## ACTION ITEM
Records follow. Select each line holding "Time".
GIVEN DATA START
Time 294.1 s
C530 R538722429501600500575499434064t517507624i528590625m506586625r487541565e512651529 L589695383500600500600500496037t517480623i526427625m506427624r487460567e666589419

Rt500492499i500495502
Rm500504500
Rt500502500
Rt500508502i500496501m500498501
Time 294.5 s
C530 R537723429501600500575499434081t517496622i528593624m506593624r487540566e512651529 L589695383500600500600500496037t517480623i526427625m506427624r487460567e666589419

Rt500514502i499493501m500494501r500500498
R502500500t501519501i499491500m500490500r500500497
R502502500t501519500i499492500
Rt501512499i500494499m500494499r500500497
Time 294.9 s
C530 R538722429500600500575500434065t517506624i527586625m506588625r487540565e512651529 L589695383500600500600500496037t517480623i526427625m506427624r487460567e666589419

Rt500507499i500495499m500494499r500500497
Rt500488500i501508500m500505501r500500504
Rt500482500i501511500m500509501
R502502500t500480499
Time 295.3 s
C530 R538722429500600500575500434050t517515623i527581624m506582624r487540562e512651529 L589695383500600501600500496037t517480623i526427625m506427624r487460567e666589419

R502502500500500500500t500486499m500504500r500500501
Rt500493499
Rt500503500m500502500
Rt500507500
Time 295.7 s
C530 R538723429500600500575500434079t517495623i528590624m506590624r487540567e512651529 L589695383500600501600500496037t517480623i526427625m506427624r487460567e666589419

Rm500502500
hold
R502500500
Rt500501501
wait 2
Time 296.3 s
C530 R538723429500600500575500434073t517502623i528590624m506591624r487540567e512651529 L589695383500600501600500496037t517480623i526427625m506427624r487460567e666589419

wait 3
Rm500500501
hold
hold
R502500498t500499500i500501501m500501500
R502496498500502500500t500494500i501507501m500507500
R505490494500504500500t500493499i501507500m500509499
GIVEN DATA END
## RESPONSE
Time 294.1 s
Time 294.5 s
Time 294.9 s
Time 295.3 s
Time 295.7 s
Time 296.3 s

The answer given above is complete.